And “the judgment” day came. Sebelumnya sempet cek di berbagai web dan tanya-tanya, di mana Kedutaan Korea di Jakarta sebenernya. Soalnya, 3 orang yang saya tanyakan, menjawab masih di tempat yang lama, yaitu di Gatot Subroto. Di beberapa forum or stumbled upon articles di web pun begitu juga. Yang bikin gak yakin karena saya liat di official Korean Embassy, alamat yang tertera bukan di situ, tapi di Thamrin! Karena gak gitu yakin dan salahnya saya gak mau telepon dulu, akhirnya dengan pede-nya pergi ke Gatot Subroto. Dan…bener aja, begitu sampai sana dan tanya satpamnya, bagian visa emang pindah ke Plaza Office di Thamrin! Hahaha, good grief!( ̄へ ̄)Cape naek turun tangga penyeberangan yang super tinggi 2x! Untung masih pagi, jadi masih keburu ke sana hari itu juga. Ternyata gedungnya persis di sebelah Kedutaan Jepang, nyambung dengan Plaza Indonesia, tapi punya pintu masuk sendiri dan satu kesatuan dengan perkantoran, entah perusahaan mana aja yang ada di gedung itu juga. Setelah lapor ke lobby dan tetek bengeknya, lalu dikasih access card untuk naik elevator ke kedutaan di lantai 30-an iianm. Lift-nya super cepet, hanya dengan beberapa detik, langsung sampai di lantai tersebut.
Ternyata, cukup banyak orang yang mau ajuin visa, tapi belakangan diketahui, kalau mostly untuk visa kerja/tugas or travel agency aka visa kolektif.
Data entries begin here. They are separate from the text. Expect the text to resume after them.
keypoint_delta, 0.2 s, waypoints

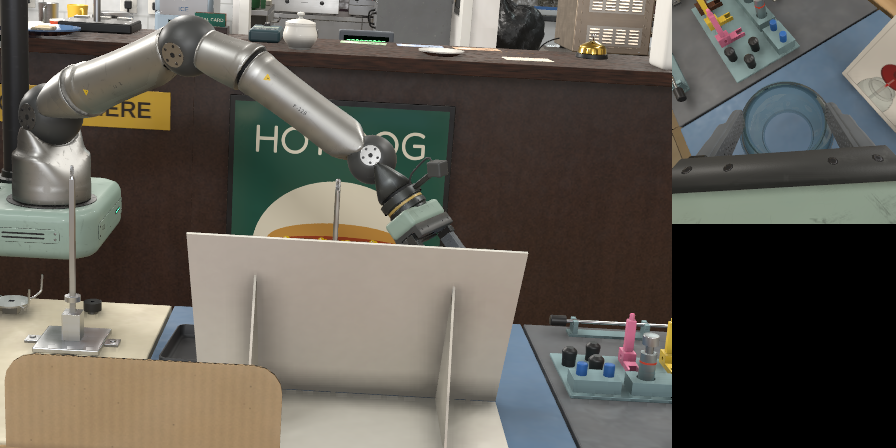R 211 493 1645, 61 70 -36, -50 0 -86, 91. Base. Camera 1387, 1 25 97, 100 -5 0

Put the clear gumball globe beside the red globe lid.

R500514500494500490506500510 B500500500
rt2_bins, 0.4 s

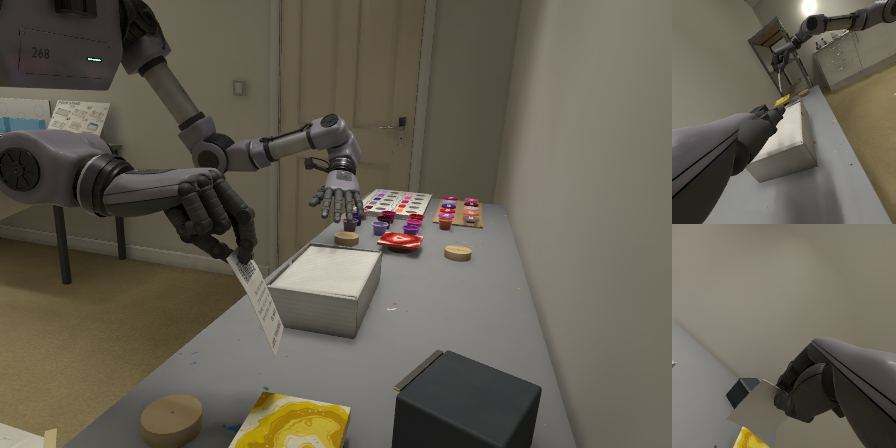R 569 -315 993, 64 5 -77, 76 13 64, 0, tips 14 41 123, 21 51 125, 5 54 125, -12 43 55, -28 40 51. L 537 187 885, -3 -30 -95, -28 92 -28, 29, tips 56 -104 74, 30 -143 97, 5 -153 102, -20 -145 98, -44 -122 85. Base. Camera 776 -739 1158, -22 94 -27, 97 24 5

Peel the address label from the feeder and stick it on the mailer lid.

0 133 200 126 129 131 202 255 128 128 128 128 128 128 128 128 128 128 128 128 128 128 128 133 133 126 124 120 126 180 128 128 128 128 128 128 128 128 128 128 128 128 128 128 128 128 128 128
Sepertinya cuma saya dan pasutri yang mengajukan visa pribadi. Setelah kira-kira 10 menit, saya dipanggil lalu menyerahkan dokumen-dokumen yang diperlukan. Sempet di-interview tentang copy of Atri's ID as an invitor & SIUP perusahaan om saya yang kebetulan gak siapin sebelumnya, karena di persyaratannya gak ditulis. Ya, saya bilang aja kalau memang perlu, besok saya balik lagi untuk melengkapi yang diminta. Tapi, petugasnya cuma diem aja, gak begitu nanggepin sambil terus meriksa dokumen-dokumen yang ada. Dan 2 menit kemudian, saya diminta untuk stapling dan balik lagi ke loketnya dan diminta bayar biaya visa sebesar IDR 300.000. Setelah itu saya dikasih notification untuk datang lagi 3 hari kemudian. Waktu itu saya masih bingung campur nervous. Soalnya, sebelumnya saya sempet baca, kalau diterima atau ditolak visanya, uangnya gak akan kembali. Jadi, belum tentu karena sudah bayar berarti approved. Selama 3 hari proses, saya nunggu dengan harap-harap cemas. Tapi alhamdulillah, visanya keluar dengan lancar. Petugas yang mengembalikan paspor saya + visanya beda dengan sebelumnya. Her appearance is much friendlier than her colleague. Anyway, it aint big deal anymore since I already got the visa. The big “obstacle” was overcame. Seoul, here I come…
Oh iya, setelah dapet visa pun, sempet ada problem sedikit tentang tempat tinggal. Berhubung bestie saya tinggal di dormitory, jadi gak bisa numpang nginep di situ. Sempet pula ada option untuk nginep di hostel sekitar di dorm-nya, tapi berhubung budget terbatas, saya minta dicarikan orang Indo yang tinggal di sana yang bisa dan bersedia direpotin untuk beberapa hari. Dan memang waktu kepergian saya itu bad timing sekali, terutama untuk para mahasiswa Indo yang kuliah di sana, karena waktu itu adalah masa sibuk dengan tugas, ujian dan lab. Jadi saya memang sudah siap untuk melakukan self adventure. Alhamdulillah, setelah beberapa lama, ada konfirmasi kalau ada mahasiswa Indo di sana yang bersedia direpotkan, a friend of my bestie juga di sana and I did contact with her. So the prob was secured! One month prior my departure, I already prepared the list of sight-seeing objects. I asked recommendation from my bestie to classify, which are good or not, near or far, and subway/metro line. I didn’t take the bus, unless it’s significant or no other choices.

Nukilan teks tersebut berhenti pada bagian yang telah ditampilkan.